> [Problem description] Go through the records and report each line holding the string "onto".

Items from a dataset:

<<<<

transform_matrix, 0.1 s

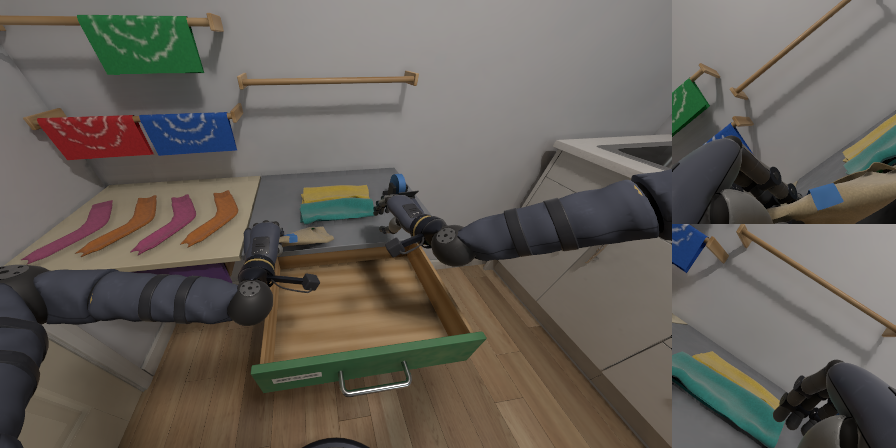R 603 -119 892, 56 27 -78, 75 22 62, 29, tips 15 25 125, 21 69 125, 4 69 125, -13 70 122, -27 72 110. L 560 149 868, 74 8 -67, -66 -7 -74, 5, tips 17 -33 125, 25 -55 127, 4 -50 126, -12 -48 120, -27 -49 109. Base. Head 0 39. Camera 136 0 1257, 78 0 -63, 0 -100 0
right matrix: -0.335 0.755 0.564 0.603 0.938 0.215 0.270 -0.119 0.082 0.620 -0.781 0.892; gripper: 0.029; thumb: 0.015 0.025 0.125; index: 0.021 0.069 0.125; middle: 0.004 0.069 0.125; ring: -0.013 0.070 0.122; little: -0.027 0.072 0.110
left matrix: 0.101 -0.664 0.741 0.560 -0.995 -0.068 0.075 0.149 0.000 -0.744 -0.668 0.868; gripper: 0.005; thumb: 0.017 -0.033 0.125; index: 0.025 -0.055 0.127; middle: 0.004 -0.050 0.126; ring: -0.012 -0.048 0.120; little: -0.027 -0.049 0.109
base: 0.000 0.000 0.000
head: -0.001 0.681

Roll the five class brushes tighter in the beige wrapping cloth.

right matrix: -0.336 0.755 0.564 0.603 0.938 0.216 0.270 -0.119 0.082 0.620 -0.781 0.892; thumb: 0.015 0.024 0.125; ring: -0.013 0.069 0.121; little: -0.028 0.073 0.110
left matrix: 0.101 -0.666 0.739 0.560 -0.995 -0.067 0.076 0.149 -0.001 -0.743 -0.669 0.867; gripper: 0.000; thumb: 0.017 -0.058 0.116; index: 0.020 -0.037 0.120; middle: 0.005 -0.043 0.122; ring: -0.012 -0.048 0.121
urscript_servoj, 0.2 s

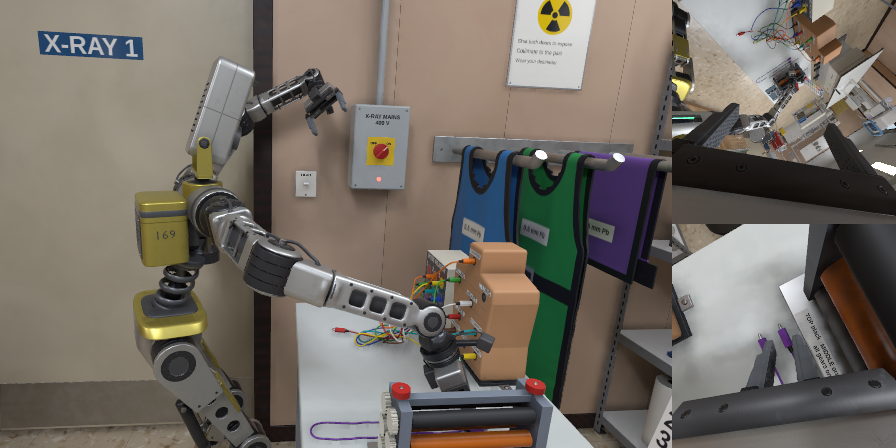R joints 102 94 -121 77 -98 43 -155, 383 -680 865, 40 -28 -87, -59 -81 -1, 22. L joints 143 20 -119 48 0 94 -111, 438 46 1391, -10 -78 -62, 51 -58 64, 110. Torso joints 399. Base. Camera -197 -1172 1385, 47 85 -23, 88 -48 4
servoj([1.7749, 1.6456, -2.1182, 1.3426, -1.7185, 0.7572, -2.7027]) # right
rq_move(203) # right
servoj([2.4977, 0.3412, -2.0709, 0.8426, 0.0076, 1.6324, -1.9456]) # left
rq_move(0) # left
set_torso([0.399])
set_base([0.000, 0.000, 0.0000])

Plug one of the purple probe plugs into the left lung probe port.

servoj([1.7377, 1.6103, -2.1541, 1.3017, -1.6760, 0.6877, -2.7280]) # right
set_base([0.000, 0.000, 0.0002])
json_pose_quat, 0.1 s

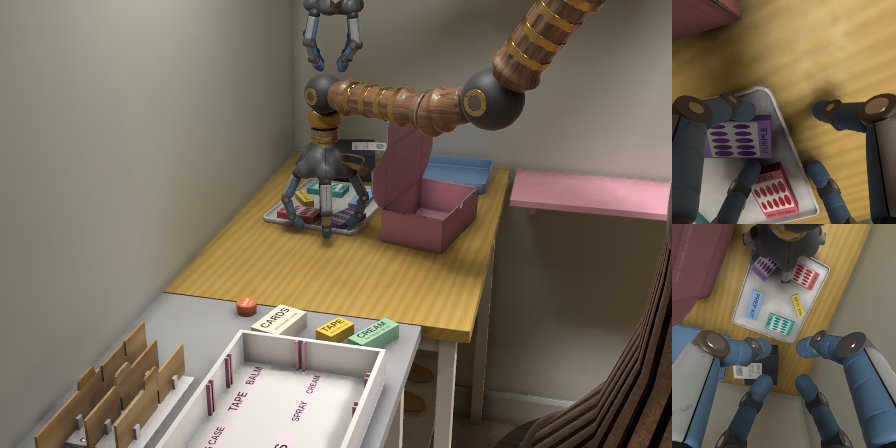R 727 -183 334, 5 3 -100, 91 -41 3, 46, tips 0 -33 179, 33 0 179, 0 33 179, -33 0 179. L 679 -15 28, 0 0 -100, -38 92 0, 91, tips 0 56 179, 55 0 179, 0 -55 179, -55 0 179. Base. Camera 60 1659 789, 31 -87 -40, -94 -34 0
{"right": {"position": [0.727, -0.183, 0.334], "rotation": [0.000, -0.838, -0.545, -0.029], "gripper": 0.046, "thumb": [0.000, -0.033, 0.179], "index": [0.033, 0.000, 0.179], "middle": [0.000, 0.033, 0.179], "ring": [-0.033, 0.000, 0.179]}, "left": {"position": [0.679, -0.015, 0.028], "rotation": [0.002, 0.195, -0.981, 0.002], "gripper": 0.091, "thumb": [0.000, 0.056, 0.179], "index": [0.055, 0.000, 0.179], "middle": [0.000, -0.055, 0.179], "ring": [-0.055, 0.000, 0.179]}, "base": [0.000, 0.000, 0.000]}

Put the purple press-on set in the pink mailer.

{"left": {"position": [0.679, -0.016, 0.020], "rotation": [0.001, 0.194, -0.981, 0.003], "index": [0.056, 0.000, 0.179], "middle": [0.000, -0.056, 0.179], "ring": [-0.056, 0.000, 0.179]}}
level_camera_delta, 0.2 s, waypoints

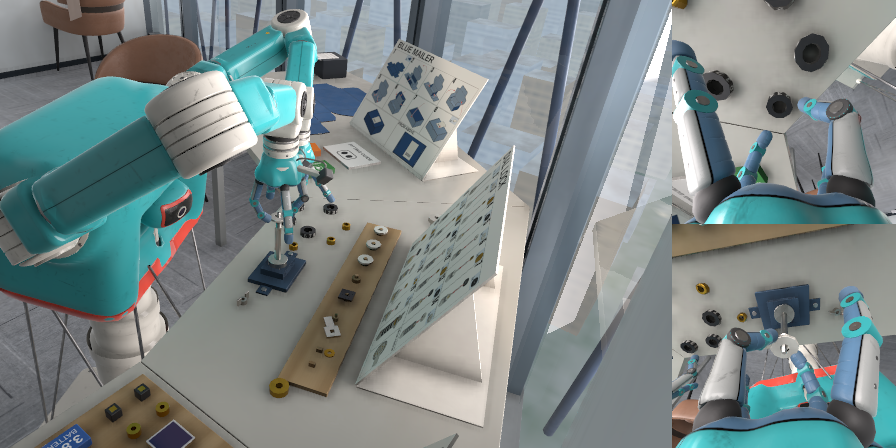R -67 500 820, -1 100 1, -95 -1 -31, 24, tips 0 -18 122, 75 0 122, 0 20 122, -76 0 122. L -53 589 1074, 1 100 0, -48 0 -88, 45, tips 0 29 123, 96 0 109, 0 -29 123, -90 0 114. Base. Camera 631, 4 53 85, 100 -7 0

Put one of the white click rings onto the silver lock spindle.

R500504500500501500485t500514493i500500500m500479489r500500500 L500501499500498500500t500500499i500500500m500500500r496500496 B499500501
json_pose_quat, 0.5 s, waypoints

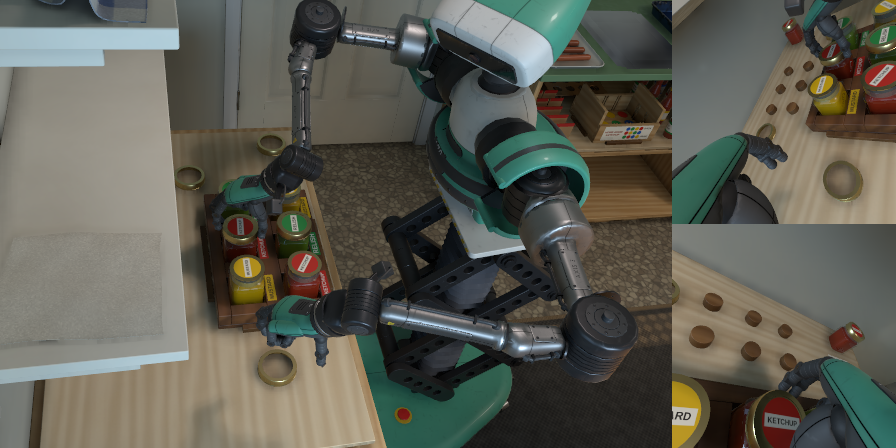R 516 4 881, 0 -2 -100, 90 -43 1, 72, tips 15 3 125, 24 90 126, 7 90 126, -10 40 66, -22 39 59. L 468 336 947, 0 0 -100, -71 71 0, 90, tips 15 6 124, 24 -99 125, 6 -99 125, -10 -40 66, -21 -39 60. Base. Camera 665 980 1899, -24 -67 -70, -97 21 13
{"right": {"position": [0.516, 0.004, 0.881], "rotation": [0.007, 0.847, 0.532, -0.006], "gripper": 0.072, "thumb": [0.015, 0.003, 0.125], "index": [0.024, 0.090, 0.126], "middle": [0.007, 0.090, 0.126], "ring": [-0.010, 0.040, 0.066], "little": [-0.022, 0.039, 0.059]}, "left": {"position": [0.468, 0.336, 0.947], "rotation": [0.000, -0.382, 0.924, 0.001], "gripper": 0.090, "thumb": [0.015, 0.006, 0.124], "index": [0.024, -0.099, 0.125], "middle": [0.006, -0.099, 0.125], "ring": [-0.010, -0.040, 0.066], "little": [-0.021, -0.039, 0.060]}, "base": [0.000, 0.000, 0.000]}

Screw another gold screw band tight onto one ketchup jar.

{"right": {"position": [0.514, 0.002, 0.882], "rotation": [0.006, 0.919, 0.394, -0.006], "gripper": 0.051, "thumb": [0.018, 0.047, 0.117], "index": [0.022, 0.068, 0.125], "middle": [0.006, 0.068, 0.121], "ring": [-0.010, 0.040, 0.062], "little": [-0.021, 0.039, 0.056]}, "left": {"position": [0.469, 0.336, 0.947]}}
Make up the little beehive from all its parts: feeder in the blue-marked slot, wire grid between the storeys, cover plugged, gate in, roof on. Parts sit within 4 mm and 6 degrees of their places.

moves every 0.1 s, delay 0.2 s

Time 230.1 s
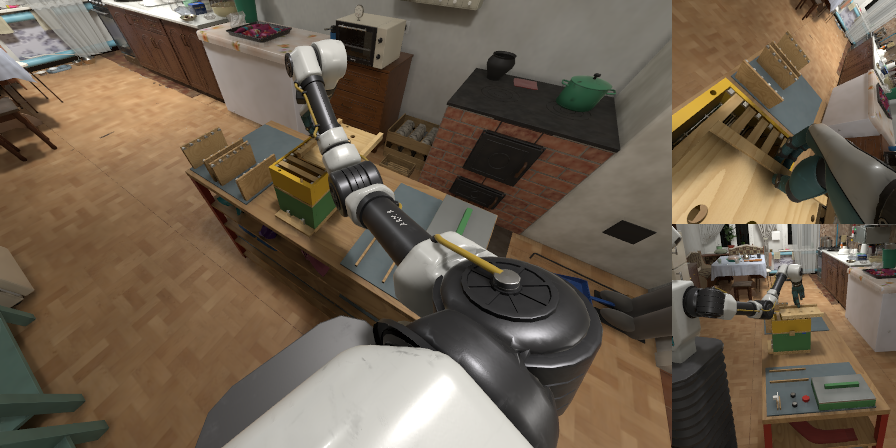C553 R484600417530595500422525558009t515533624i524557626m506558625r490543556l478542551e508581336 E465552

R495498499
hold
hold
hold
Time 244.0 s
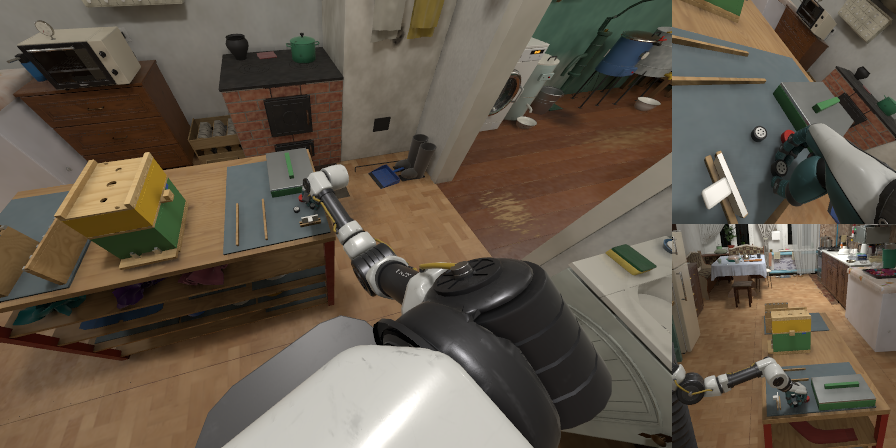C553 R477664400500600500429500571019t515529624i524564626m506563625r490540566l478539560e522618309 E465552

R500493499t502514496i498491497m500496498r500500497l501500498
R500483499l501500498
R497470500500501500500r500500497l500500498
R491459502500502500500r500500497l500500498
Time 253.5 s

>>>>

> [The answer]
Put one of the white click rings onto the silver lock spindle.
Screw another gold screw band tight onto one ketchup jar.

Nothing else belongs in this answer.